Mini smoked haddock omelettes

Health score
6%
Mini smoked haddock omelettes
45 min.
8
245kcal

Suggestions


Indulge in the delightful flavors of Mini Smoked Haddock Omelettes, the perfect hors d'oeuvre or brunch option for gatherings or special occasions. These savory little omelettes pack a punch of taste, marrying the rich, smoky essence of undyed smoked haddock with creamy eggs and a touch of zesty chives. Ideal for those leisurely mornings or elegant brunches, this recipe serves eight and promises to impress your family and friends with minimal effort.

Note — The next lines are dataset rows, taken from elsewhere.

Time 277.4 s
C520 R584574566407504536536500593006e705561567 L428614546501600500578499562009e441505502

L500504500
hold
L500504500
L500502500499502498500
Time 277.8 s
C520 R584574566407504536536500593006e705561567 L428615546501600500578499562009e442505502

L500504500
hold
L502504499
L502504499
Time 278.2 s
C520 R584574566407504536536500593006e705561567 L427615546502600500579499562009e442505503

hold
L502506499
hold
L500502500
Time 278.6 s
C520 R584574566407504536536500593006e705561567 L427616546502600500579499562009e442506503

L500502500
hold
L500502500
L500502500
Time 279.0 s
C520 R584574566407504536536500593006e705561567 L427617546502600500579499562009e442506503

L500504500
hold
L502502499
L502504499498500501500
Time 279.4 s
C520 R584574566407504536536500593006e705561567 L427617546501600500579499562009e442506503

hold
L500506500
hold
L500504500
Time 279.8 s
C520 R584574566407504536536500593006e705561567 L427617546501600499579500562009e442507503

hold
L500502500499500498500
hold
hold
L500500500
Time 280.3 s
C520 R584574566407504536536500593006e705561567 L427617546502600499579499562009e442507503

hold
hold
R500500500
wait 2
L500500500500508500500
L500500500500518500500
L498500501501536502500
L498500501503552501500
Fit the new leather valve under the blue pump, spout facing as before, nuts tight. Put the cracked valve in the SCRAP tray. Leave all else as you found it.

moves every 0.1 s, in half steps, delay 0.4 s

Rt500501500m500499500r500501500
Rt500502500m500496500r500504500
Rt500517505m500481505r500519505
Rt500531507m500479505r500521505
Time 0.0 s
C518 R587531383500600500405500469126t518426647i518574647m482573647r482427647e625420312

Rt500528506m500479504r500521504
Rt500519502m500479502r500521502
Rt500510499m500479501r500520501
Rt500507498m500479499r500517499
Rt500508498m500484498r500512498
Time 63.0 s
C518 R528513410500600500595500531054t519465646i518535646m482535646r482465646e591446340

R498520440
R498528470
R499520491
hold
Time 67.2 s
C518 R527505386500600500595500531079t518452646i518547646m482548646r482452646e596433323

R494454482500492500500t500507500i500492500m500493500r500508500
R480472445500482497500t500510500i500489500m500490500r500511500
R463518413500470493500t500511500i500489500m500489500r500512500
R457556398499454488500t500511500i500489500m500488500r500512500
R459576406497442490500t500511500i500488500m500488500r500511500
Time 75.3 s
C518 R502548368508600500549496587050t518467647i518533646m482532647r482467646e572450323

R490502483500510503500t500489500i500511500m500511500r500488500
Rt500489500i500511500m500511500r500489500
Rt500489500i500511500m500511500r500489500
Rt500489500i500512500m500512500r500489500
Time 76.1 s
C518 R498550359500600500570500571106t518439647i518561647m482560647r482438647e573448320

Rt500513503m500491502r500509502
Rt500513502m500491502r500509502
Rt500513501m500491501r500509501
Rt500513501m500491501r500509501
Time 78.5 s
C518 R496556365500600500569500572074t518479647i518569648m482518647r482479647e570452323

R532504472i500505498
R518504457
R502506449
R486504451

Picture yourself serving these fluffy, golden bites straight from the oven, their inviting aroma filling the air as they beautifully bubble under the grill. Each mouthful combines the tender, flaky fish with the smoothness of double cream and the nutty notes of grated parmesan, creating a mouthwatering experience. Not only are they a feast for the senses, but they also offer a nutritious start to your day, with substantial protein and healthy fats to keep you satisfied.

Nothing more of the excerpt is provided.